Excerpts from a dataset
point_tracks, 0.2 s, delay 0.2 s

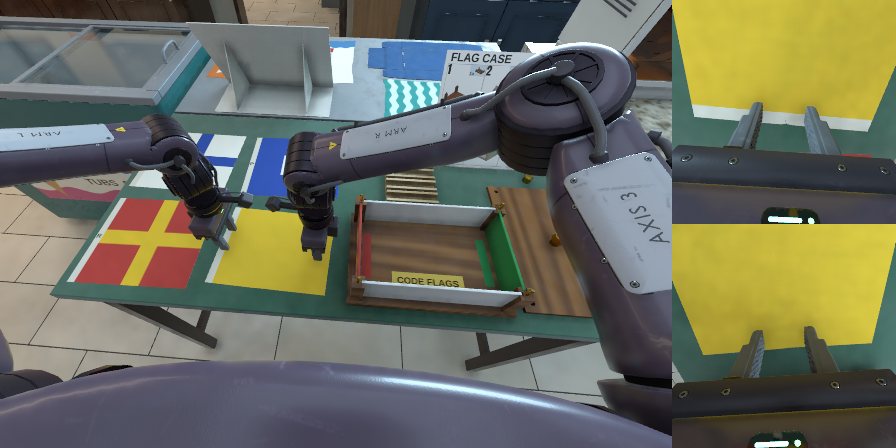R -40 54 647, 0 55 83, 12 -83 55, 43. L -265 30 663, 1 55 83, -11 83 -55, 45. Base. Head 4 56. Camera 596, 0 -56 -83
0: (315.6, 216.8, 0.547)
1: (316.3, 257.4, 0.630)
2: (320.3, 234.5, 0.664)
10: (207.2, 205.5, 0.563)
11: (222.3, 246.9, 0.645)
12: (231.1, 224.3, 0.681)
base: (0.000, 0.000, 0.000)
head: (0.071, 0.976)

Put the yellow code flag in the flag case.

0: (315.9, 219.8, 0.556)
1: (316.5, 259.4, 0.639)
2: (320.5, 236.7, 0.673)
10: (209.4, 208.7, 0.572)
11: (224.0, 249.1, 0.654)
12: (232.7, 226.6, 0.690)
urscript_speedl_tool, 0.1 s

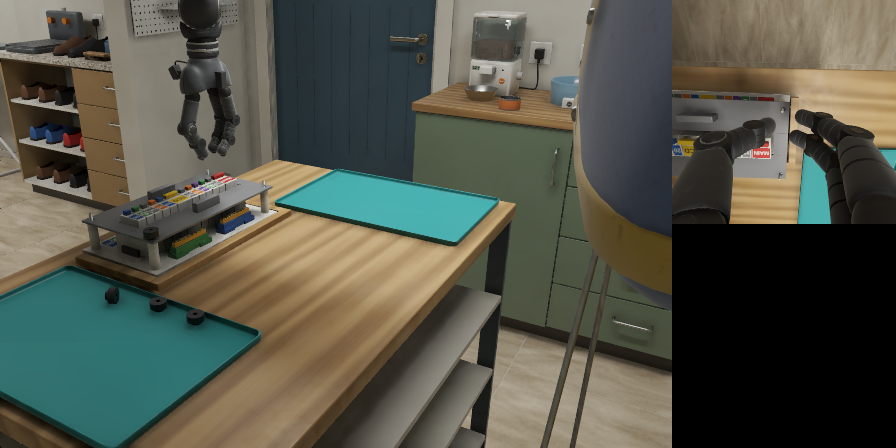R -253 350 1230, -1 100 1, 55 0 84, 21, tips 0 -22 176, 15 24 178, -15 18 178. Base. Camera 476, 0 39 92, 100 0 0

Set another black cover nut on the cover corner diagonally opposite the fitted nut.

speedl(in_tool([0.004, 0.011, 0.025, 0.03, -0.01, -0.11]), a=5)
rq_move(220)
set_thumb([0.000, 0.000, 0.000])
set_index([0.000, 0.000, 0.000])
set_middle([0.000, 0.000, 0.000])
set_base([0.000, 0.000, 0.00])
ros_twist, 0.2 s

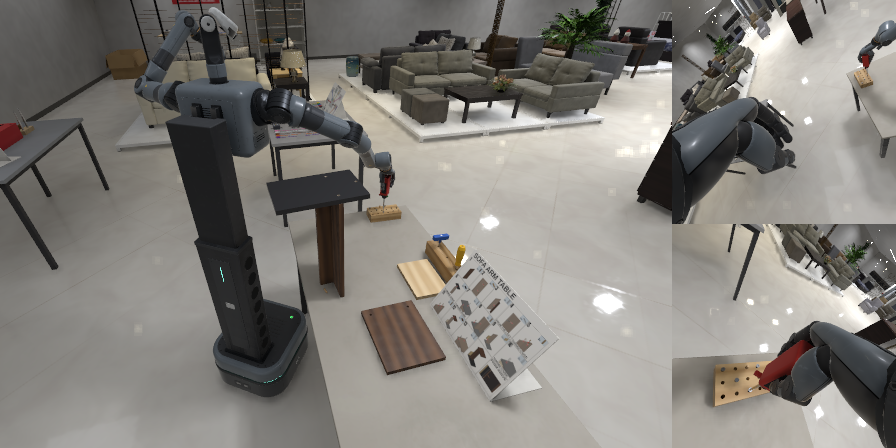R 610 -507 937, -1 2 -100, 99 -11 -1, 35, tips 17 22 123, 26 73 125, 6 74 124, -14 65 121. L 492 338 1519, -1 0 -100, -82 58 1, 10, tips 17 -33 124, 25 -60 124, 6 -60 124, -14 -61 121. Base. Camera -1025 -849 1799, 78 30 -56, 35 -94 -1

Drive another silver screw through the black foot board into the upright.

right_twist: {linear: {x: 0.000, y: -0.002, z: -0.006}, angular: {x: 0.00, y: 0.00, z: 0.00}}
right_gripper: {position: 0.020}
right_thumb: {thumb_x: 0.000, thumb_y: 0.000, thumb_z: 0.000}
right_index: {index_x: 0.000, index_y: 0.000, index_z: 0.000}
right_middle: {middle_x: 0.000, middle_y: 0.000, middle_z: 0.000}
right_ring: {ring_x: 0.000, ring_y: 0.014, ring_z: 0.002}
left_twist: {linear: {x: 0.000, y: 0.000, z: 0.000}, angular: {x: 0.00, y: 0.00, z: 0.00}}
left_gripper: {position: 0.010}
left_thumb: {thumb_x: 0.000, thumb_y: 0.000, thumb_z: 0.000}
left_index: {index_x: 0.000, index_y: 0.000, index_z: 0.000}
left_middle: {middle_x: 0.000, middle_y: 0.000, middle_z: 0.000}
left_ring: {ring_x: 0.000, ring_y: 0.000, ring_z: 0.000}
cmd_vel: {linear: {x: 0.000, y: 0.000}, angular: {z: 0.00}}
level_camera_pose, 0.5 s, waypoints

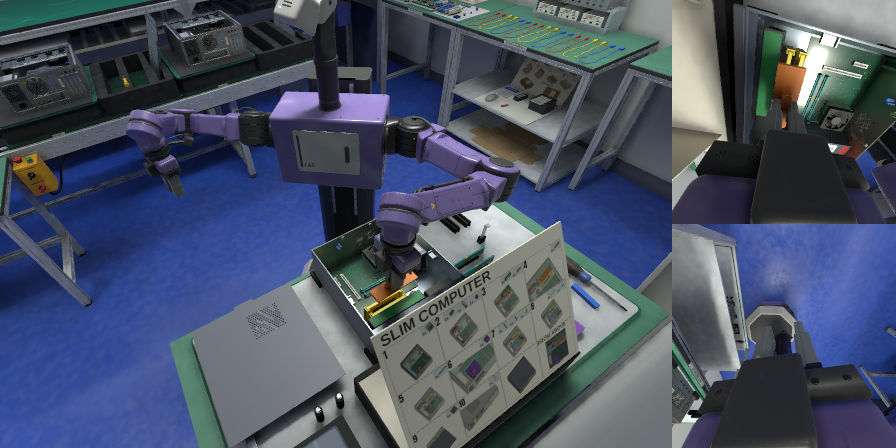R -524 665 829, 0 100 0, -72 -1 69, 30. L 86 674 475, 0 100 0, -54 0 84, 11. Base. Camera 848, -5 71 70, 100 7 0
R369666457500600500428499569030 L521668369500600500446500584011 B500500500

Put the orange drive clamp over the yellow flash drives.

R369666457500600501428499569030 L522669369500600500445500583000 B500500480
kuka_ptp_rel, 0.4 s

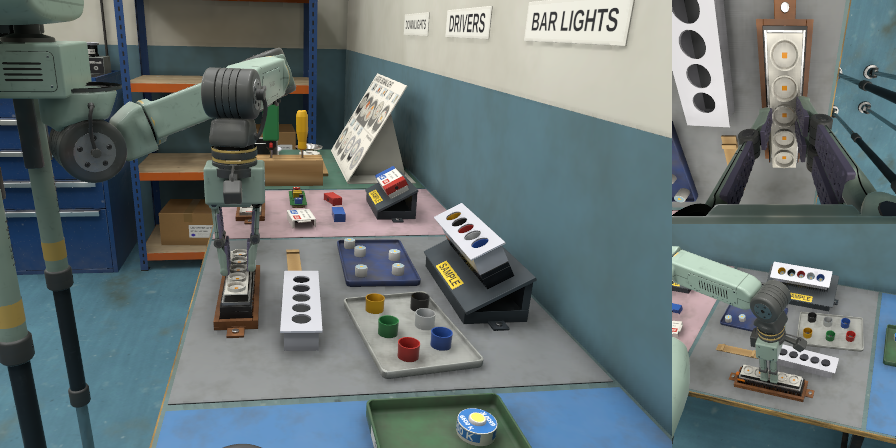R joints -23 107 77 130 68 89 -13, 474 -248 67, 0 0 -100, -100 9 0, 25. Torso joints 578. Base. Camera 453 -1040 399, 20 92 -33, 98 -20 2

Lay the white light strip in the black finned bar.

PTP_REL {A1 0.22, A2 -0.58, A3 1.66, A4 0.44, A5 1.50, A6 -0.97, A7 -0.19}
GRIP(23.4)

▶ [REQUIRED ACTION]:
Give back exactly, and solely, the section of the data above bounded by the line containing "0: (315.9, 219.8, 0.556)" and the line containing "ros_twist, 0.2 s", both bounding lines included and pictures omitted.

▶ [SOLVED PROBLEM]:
0: (315.9, 219.8, 0.556)
1: (316.5, 259.4, 0.639)
2: (320.5, 236.7, 0.673)
10: (209.4, 208.7, 0.572)
11: (224.0, 249.1, 0.654)
12: (232.7, 226.6, 0.690)
urscript_speedl_tool, 0.1 s

R -253 350 1230, -1 100 1, 55 0 84, 21, tips 0 -22 176, 15 24 178, -15 18 178. Base. Camera 476, 0 39 92, 100 0 0

Set another black cover nut on the cover corner diagonally opposite the fitted nut.

speedl(in_tool([0.004, 0.011, 0.025, 0.03, -0.01, -0.11]), a=5)
rq_move(220)
set_thumb([0.000, 0.000, 0.000])
set_index([0.000, 0.000, 0.000])
set_middle([0.000, 0.000, 0.000])
set_base([0.000, 0.000, 0.00])
ros_twist, 0.2 s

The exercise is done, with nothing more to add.